In some embodiments, the cassette 100 may include a number of sensors (not shown) that sense information related to the device. In an exemplary embodiment, the cassette 100 includes a skin sensor that senses whether the device is properly placed against the patient's skin. In some embodiments, if the skin sensor does not indicate that the device is properly placed, the cassette 100 may not activate the needle assembly or deliver the drug. Other examples of optional sensors include, but are not limited to, drug level sensors, pressure sensors, accelerometers, force/thrust sensors, position sensors for elements of the drive system, cartridge, housing, and/or needle assembly, pH sensors, or any combination thereof. Temperature sensors may be provided to sense ambient temperature, drug temperature, or the temperature of another component, and may be embodied, for example, but not limited to, a thermistor (e.g., a negative temperature coefficient (NTC) thermistor or a resistance temperature detector (RTD)), a thermocouple, or a semiconductor-based temperature sensor.
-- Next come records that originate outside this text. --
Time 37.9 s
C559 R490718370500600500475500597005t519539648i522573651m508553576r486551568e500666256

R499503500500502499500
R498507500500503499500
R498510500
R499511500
In some embodiments, the cassettes disclosed herein do not include a stopper drive system 120, 220. Instead, the drive system of the housing of the reusable portion is configured to engage the stopper.

Some or all of the components of the drug delivery devices disclosed herein, such as devices 11, 12, 13, 100, and 200, may be constructed from polymers or disposable materials. For example, some or all of the components of drug delivery devices 11, 12, 13, and/or cassettes 100 and 200 may be constructed from cyclic olefin polymers. Additionally, some or all of the components of cassette 100 may be manufactured by additive manufacturing, extrusion, reduction machining, casting, molding, or any other suitable manufacturing process. In some embodiments, the housing, cartridge, fluid housing, orientation mechanism, drive system, and/or needle assembly may be constructed partially or entirely from polymers. Manufacturing certain components from polymers may improve manufacturing tolerances compared to other materials, such as glass, and may also reduce the impact of waste of such devices or components.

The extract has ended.